Google’s Project Glass has been through the usual story arc – rumors, a mind-blowing concept demo, rabid excitement, practicality doubts and then simmering mistrust – in a concentrated three month period, but the back story to augmented reality is in its fifth decade. The desire to integrate virtual graphics with the real-world in a seamless way can be traced back to the days when computers could do little more than trace a few wireframes on a display; it’s been a work-in-progress ever since. If Google’s vision left you reeling, the path AR has taken – and where it might go next – could blow your mind.
In fact, the first real example of augmented reality was demonstrated back in 1968, with Ivan E. Sutherland of the University of Utah in Salt Lake City showing off a head-mounted three dimensional display. He described [pdf link] how “kinetic depth effect” – projecting two slightly different images to the user’s eyes, that shift in accordance to their movement – could be controlled by different location-tracking systems, though the graphics themselves were merely wireframe outlines.
Sutherland’s idea – although seemingly obvious today – was that if the tracking sensors were accurate enough and the computer-created graphics sufficiently responsive, the human brain would comfortably combine them with the real-world view. “Special spectacles containing two miniature cathode ray tubes are attached to the user’s head” Sutherland wrote. “A fast, twodimensional, analog line generator provides deflection signals to the miniature cathode ray tubes through transistorized deflection amplifiers. Either of two head position sensors, one mechanical and the other ultrasonic, is used to measure the position of the user’s head.”
[aquote]Augmented reality was coined by Boeing engineers in 1992[/aquote]
“Augmented reality” as a term, meanwhile, was coined several decades later by Boeing engineers Tom Caudell and David Mizell. They created a head-mounted display of their own, dubbed “HUDset,” in 1992, which could overlay airplane wiring blueprints over generic looms. As with Sutherland’s system, a combination of head-tracking and individual displays for each eye were used, though the computer itself could be waist-mounted.
Caudell and Mizell also identified one of the key advantages of augmented reality over virtual reality – that is, an entirely computer-generated world – namely that it was less processor-intensive. Most of the user’s perspective would already be supplied, with the AR system only needing to busy itself with the added details.
However, that opened up a problem of its own: the importance of accurate location and positioning measurements so that virtual graphics would correctly line up with real-world objects. It’s worth remembering that GPS only became fully operational in 1994, and it wasn’t until the new millennium that regular users had access to the accurate data the military had previously solely enjoyed. However gross positioning information also needed to be supplemented by far more precise information as to head angle, direction and more, unless Sutherland’s original principles would be missed.

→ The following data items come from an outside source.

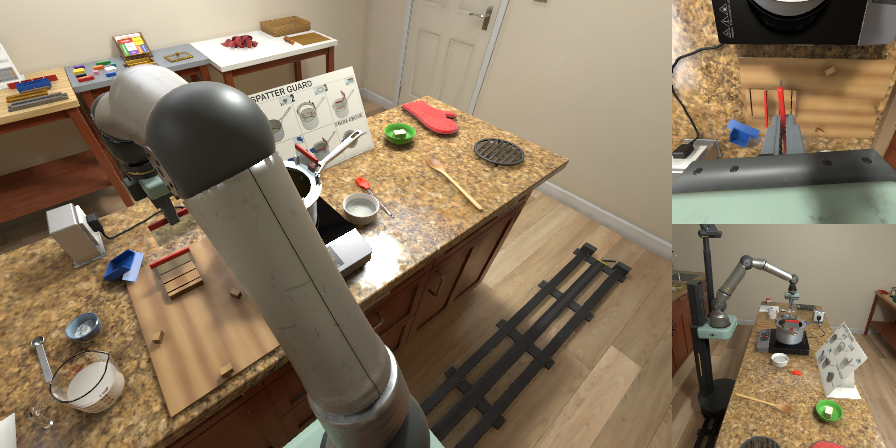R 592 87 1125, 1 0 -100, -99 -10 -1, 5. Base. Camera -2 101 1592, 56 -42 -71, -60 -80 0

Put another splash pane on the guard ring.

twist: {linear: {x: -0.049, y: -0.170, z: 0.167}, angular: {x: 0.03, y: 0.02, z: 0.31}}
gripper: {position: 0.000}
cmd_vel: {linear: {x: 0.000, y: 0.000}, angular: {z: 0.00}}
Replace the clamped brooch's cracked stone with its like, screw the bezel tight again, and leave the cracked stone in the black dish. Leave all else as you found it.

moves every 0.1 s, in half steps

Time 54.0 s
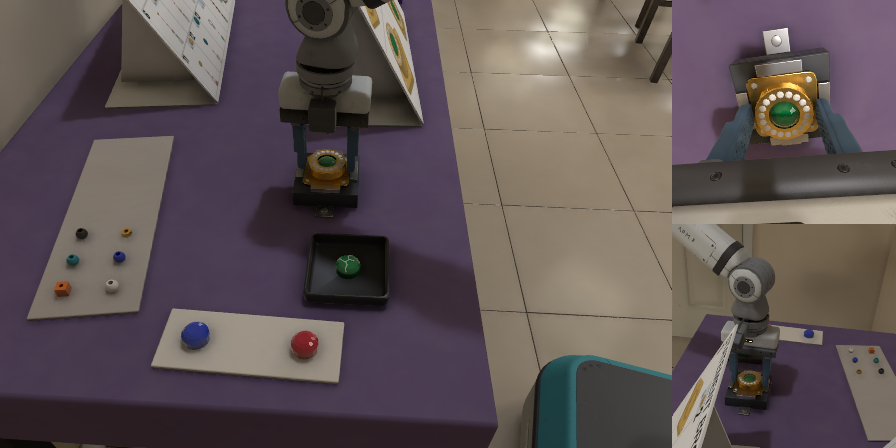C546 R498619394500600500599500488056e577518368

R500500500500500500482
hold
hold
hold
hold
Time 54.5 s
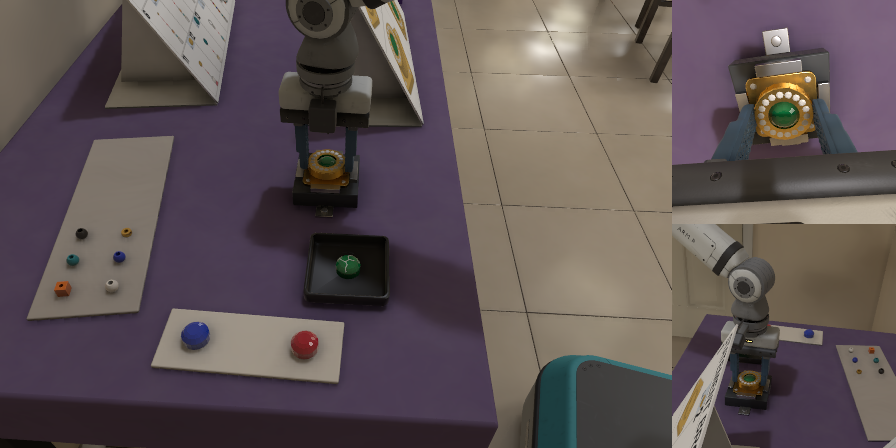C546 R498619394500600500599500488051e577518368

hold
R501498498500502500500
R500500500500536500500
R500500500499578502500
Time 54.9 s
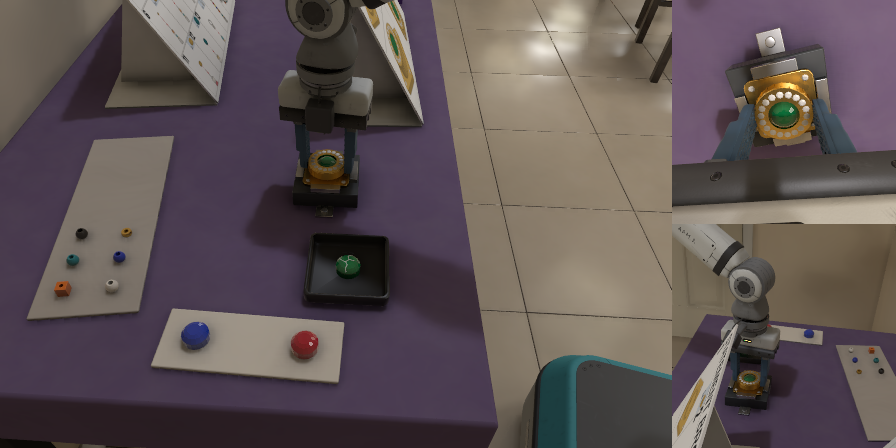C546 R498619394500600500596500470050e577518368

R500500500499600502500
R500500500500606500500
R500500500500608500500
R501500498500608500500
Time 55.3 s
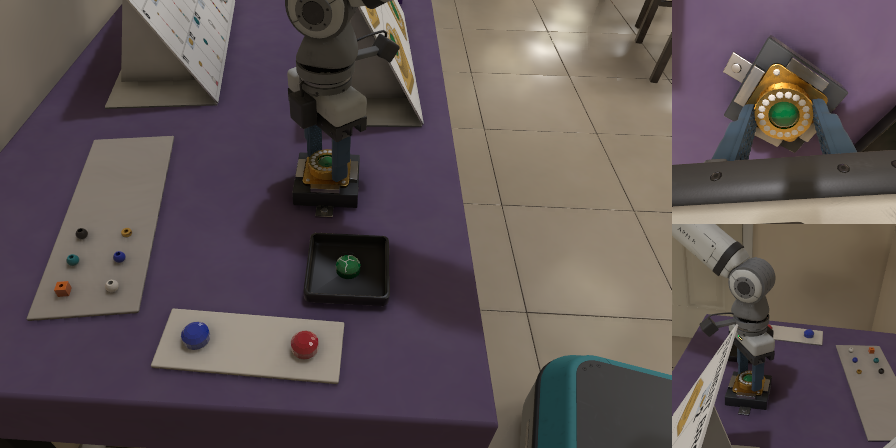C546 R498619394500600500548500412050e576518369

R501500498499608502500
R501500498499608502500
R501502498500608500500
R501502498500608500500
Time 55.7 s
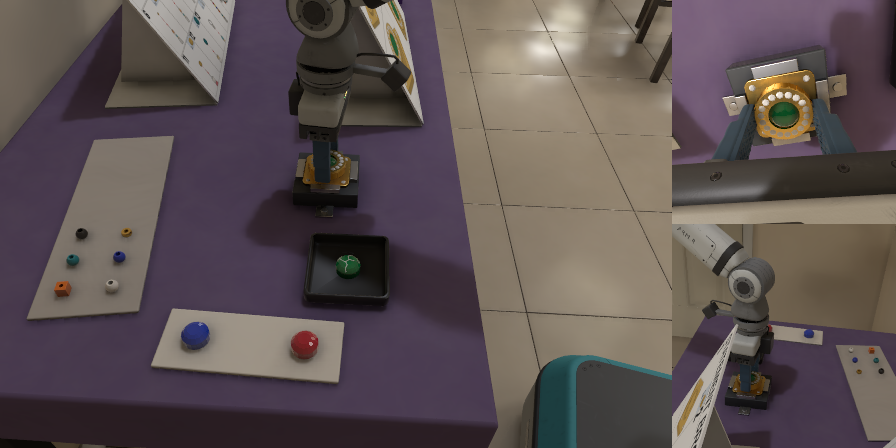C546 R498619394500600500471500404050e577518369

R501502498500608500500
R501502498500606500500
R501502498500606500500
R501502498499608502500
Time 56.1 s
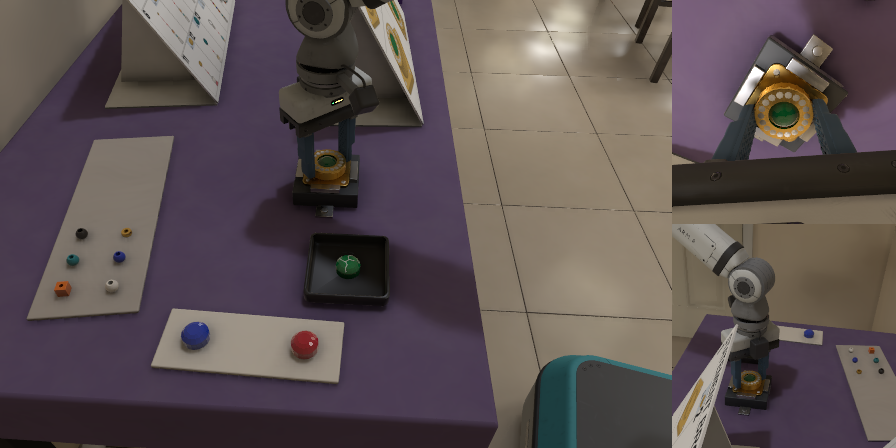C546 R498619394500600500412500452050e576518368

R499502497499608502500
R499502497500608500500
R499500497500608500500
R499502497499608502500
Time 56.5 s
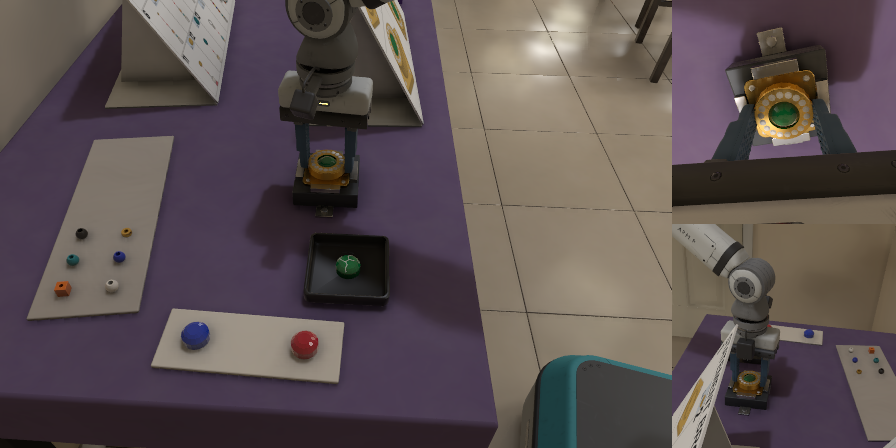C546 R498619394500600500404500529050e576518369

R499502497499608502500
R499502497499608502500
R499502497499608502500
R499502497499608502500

While the Boeing system was intended to be used in controlled manufacturing environments, AR and wearables pioneer Steve Mann took the technology out into the wilderness. A founding member of the Wearable Computers group at MIT’s Media Lab, now a tenured professor at the Department of Electrical and Computer Engineering at the University of Toronto, Mann actually prefers the term “mediated reality” to AR, and since the 1980s has been sporting wearable computers of his own design. Between 1994 and 1996 he live-streamed the view from a wearable webcam to a publicly-accessible website, receiving messages from viewers in a head-up display; he notoriously described himself as the “world’s first cyborg” to the press, and in 2002 challenged airport security after they allegedly forcibly removed his equipment causing over $50,000 of damage.
[aquote]Mann’s initial systems were outlandishly bulky[/aquote]
Mann’s initial systems were outlandishly bulky, hampered by the limited battery life and processing power or portable computers of the time, and included such bizarre elements as “rabbit ear” antenna for wireless connectivity. Nonetheless, the researcher persisted, until by the 1990s the eyepiece itself was compact enough to be accommodated in a pair of oversized sunglasses.
In “mediating” the world around him digitally, Mann sought not only to introduce new data into his perspective but reuse and replace elements of the real environment in ways that more suited his needs. If the personalized advertising of Minority Report has become the digital bogeyman of AR naysayers, then Mann’s work on so-called Diminished Reality with student James Fung represents mediated reality wresting back the reins. Mann showed how real-world billboards and signs could be overlaid with his own data, such as messages or location-based services alerts, in effect repurposing the visual clutter of adverts into personal screens.
That research went on to help inspire a separate but similar project, The Artvetiser, which overlaid artwork onto adverts identified by optical recognition. “The Artvertiser software is trained to recognize individual advertisements,” project leads Julian Oliver, Damian Stewart and Arturo Castro wrote, “each of which become a virtual ‘canvas’ on which an artist can exhibit images or video when viewed through the hand-held device. We refer to this as Product Replacement.” A version of their app has already been released for the Android platform.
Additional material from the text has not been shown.